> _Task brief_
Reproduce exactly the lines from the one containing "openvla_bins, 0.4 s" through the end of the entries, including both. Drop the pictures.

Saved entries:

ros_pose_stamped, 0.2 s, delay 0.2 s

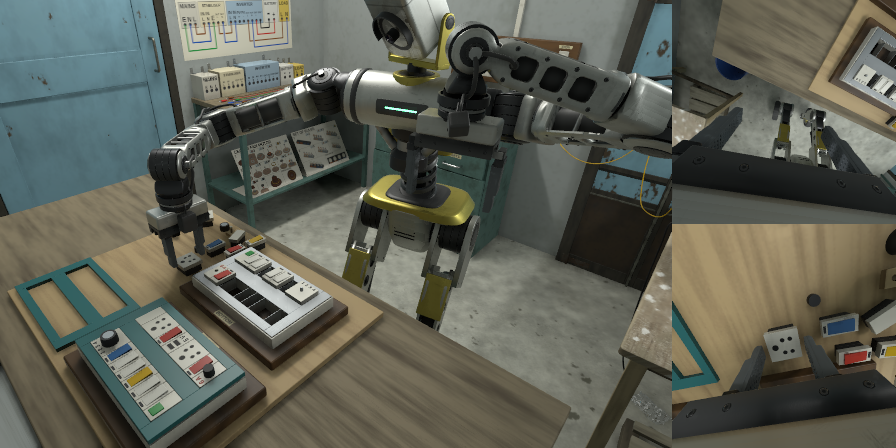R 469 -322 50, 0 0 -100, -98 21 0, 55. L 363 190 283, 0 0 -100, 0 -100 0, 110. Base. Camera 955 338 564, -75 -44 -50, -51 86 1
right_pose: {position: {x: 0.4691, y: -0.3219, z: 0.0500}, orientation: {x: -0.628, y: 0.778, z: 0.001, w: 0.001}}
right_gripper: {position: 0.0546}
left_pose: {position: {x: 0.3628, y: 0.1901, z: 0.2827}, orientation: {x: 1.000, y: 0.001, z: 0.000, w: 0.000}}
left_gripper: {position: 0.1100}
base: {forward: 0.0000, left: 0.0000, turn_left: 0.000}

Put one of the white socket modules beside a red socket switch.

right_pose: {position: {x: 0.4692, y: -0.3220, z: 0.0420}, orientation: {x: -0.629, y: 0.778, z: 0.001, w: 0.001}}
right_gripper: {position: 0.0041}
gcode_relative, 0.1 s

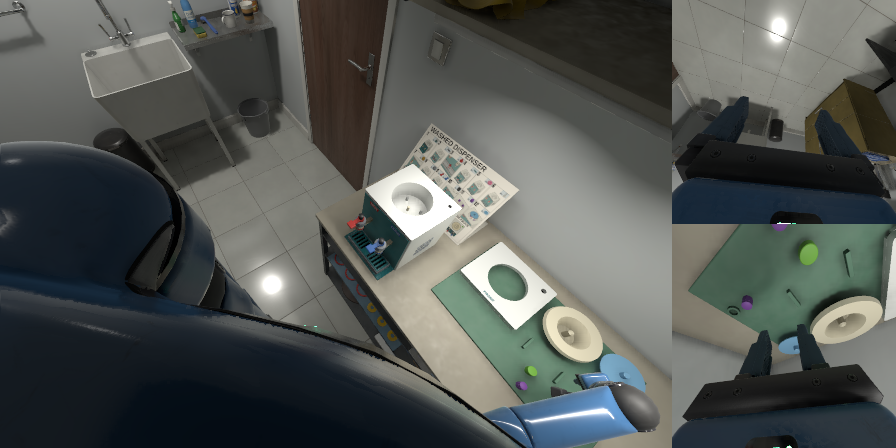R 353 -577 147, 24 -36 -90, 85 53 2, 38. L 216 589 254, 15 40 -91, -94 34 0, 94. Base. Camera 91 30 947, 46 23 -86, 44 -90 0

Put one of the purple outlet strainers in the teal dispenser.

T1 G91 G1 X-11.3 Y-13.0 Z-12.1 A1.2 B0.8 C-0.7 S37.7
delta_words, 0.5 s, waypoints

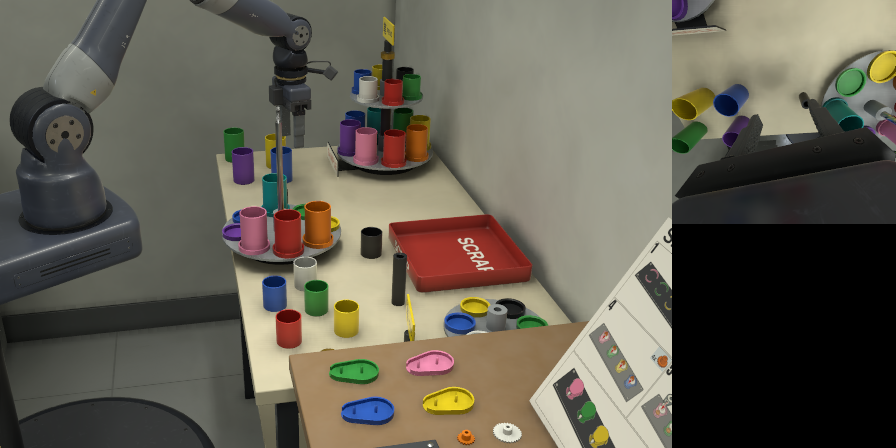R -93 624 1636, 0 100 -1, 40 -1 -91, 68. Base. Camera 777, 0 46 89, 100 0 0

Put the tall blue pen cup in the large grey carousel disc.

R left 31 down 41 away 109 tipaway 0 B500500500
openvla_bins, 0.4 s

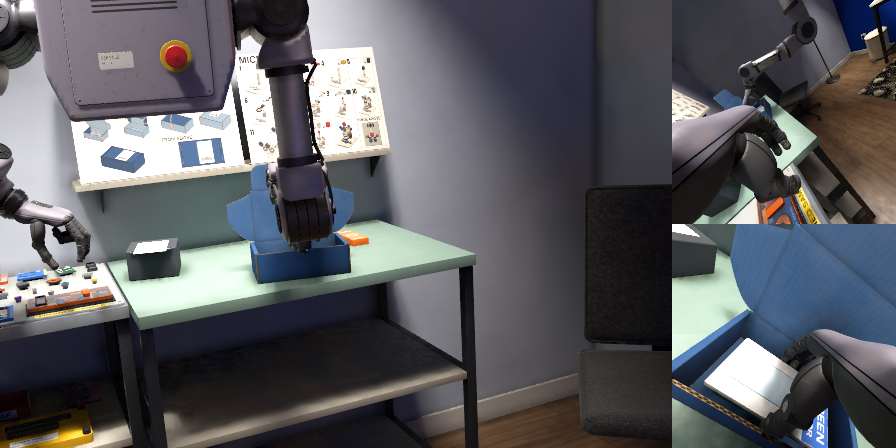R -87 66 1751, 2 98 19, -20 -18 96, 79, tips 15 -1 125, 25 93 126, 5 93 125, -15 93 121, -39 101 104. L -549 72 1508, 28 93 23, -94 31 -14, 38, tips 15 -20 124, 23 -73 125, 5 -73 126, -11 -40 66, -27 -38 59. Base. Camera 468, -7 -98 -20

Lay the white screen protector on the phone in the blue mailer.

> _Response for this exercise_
openvla_bins, 0.4 s

R -87 66 1751, 2 98 19, -20 -18 96, 79, tips 15 -1 125, 25 93 126, 5 93 125, -15 93 121, -39 101 104. L -549 72 1508, 28 93 23, -94 31 -14, 38, tips 15 -20 124, 23 -73 125, 5 -73 126, -11 -40 66, -27 -38 59. Base. Camera 468, -7 -98 -20

Lay the white screen protector on the phone in the blue mailer.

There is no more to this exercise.